Valid values are the directories and filenames under /usr/share/zoneinfo.

Then simply

sudo cp -vf /usr/share/zoneinfo/$tz /etc/localtime
echo $tz | sudo tee /etc/timezone

Note that both /etc/localtime and /etc/timezone must be consistent.

Probably now reboot to get all your services updated too (e.g. cron).

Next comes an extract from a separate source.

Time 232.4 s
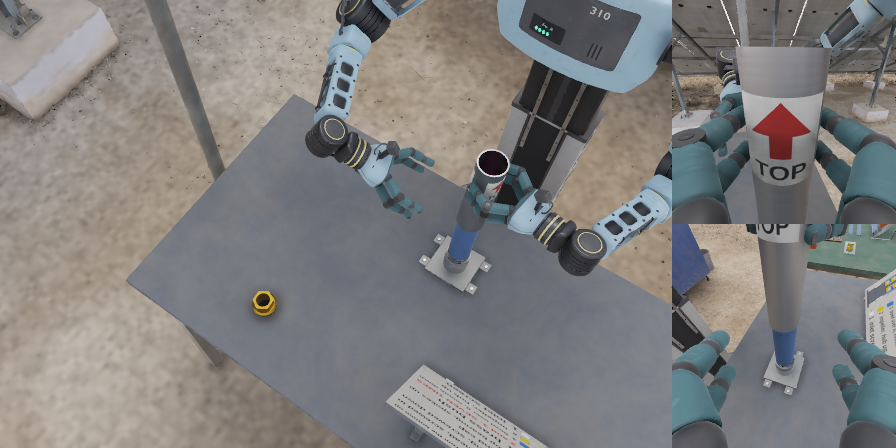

  • -1: Do not ever use cp to set /etc/localtime. /etc/localtime is a symlink to the correct file. If you use cp to change it, you will actually clobber the contents of whatever tzdata file it's currently pointing to, so suddenly (for example) the UTC tzdata file contains timezone data for Europe/London instead of for UTC, which is bad (and annoying to troubleshoot, as I can say from personal experience) – Foogod Jul 18 at 7:33

Here's the method I use, which is US-centric as I don't need to worry about non-US time zones.

If I need to determine the current time zone, I either do:

cat /etc/timezone  

or

sudo hwclock --show  

I then do:

timedatectl set-timezone <_designation_>

where <_designation_> is one of the following:

US/Eastern
US/Central
US/Mountain
US/Pacific
US/Alaska
US/Aleutian
US/Arizona
US/East-Indiana
US/Hawaii
US/Indiana-Starke
US/Michigan
US/Pacific-New
US/Samoa

E.G.:

timedatectl set-timezone US/Eastern  

Other timezone designations can be found here: https://en.wikipedia.org/wiki/List_of_tz_database_time_zones

  • tzselect is a nice way to get the timezone string – Martin Thoma Nov 14 at 9:15

You cannot do this unless you select the time zone file you want to correspond to each time zone offset.

Some answers suggested using the files in /usr/share/zoneinfo/Etc, but the problem with these is that they are DST agnostic.

So unless you pick some time zone configuration to match each offset, or you don't care about DST, there is no way to do it generically.